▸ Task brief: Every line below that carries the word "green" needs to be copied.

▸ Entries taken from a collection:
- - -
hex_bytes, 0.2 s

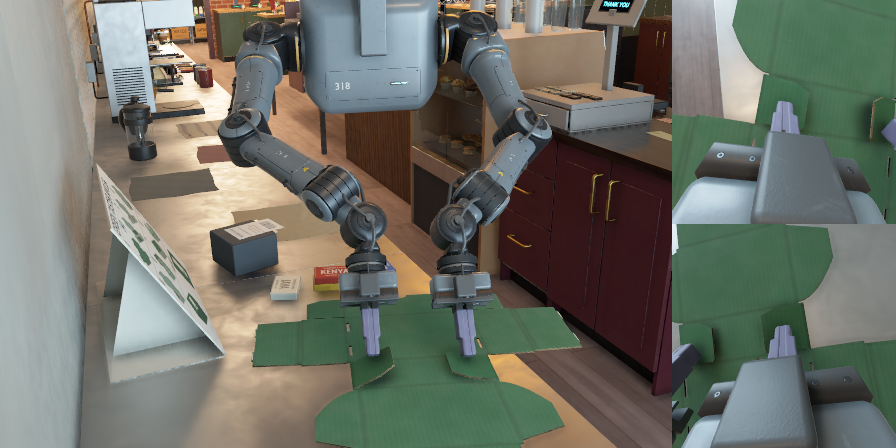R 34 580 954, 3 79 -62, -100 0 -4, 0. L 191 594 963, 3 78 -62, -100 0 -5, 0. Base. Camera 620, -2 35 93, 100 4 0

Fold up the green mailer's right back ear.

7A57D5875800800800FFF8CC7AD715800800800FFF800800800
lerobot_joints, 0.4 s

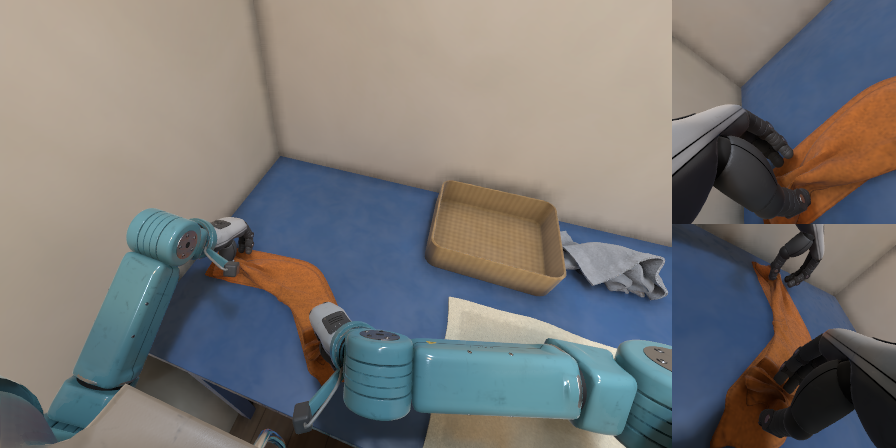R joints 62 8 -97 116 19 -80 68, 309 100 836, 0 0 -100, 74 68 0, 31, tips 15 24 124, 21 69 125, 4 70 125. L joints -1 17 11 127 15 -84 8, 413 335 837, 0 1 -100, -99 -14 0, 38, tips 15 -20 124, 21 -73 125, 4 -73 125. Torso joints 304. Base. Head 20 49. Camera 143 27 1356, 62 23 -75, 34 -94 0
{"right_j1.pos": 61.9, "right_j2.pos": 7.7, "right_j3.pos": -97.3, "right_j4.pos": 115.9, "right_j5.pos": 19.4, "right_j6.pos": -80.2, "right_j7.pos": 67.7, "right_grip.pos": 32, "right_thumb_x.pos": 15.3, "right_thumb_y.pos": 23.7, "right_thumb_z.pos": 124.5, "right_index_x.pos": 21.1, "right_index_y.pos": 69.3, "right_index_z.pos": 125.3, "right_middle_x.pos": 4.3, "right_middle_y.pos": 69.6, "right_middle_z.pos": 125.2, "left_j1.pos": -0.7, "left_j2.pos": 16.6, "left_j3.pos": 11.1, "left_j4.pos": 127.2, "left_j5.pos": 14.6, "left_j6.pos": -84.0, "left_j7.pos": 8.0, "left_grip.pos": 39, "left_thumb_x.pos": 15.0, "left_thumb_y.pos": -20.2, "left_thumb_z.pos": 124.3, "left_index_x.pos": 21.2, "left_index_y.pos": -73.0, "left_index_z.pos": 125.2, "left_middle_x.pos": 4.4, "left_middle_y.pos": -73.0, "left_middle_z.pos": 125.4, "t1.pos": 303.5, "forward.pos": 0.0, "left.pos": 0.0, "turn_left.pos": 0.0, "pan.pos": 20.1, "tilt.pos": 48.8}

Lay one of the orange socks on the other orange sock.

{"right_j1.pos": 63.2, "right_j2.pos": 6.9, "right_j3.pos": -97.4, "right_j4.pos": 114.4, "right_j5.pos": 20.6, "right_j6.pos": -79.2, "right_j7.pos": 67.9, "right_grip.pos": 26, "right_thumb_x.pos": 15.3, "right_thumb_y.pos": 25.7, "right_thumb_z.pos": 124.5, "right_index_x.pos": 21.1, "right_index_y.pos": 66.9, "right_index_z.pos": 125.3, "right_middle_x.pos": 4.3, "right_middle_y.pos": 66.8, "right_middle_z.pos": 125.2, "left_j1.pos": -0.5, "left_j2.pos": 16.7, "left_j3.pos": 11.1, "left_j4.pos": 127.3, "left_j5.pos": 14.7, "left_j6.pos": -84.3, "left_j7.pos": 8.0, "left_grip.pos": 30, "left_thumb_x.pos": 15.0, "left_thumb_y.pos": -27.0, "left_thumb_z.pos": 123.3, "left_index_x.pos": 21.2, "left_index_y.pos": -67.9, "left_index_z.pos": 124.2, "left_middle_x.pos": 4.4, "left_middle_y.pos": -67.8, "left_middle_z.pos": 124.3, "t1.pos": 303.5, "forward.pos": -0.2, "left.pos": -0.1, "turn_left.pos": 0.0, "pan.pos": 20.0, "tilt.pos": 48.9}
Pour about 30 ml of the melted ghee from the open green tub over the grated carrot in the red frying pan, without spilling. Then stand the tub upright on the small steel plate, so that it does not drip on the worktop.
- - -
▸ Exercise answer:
Fold up the green mailer's right back ear.
Pour about 30 ml of the melted ghee from the open green tub over the grated carrot in the red frying pan, without spilling. Then stand the tub upright on the small steel plate, so that it does not drip on the worktop.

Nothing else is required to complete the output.